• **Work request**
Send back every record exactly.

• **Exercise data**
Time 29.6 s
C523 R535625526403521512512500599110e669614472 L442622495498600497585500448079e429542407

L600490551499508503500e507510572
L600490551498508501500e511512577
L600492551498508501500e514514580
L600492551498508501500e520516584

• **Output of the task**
Time 29.6 s
C523 R535625526403521512512500599110e669614472 L442622495498600497585500448079e429542407

L600490551499508503500e507510572
L600490551498508501500e511512577
L600492551498508501500e514514580
L600492551498508501500e520516584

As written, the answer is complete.